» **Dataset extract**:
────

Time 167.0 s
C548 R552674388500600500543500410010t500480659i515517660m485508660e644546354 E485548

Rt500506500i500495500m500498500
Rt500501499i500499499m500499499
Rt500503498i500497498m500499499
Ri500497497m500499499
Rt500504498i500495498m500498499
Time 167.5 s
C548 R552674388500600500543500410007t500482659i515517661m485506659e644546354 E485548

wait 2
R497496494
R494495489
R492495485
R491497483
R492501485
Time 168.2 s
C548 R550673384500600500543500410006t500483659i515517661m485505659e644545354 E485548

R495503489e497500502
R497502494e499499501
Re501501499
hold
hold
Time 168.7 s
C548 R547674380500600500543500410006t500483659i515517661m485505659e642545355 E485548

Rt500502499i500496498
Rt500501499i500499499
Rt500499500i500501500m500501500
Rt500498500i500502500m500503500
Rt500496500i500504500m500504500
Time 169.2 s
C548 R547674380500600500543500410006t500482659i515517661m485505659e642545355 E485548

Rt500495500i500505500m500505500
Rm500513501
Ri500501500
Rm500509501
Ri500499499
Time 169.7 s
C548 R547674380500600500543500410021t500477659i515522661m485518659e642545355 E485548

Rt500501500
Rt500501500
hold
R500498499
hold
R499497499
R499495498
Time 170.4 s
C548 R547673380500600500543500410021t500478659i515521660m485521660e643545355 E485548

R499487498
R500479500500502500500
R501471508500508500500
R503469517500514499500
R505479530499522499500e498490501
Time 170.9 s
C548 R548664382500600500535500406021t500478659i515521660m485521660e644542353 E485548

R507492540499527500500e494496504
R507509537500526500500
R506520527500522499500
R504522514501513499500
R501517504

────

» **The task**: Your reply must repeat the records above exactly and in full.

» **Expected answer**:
Time 167.0 s
C548 R552674388500600500543500410010t500480659i515517660m485508660e644546354 E485548

Rt500506500i500495500m500498500
Rt500501499i500499499m500499499
Rt500503498i500497498m500499499
Ri500497497m500499499
Rt500504498i500495498m500498499
Time 167.5 s
C548 R552674388500600500543500410007t500482659i515517661m485506659e644546354 E485548

wait 2
R497496494
R494495489
R492495485
R491497483
R492501485
Time 168.2 s
C548 R550673384500600500543500410006t500483659i515517661m485505659e644545354 E485548

R495503489e497500502
R497502494e499499501
Re501501499
hold
hold
Time 168.7 s
C548 R547674380500600500543500410006t500483659i515517661m485505659e642545355 E485548

Rt500502499i500496498
Rt500501499i500499499
Rt500499500i500501500m500501500
Rt500498500i500502500m500503500
Rt500496500i500504500m500504500
Time 169.2 s
C548 R547674380500600500543500410006t500482659i515517661m485505659e642545355 E485548

Rt500495500i500505500m500505500
Rm500513501
Ri500501500
Rm500509501
Ri500499499
Time 169.7 s
C548 R547674380500600500543500410021t500477659i515522661m485518659e642545355 E485548

Rt500501500
Rt500501500
hold
R500498499
hold
R499497499
R499495498
Time 170.4 s
C548 R547673380500600500543500410021t500478659i515521660m485521660e643545355 E485548

R499487498
R500479500500502500500
R501471508500508500500
R503469517500514499500
R505479530499522499500e498490501
Time 170.9 s
C548 R548664382500600500535500406021t500478659i515521660m485521660e644542353 E485548

R507492540499527500500e494496504
R507509537500526500500
R506520527500522499500
R504522514501513499500
R501517504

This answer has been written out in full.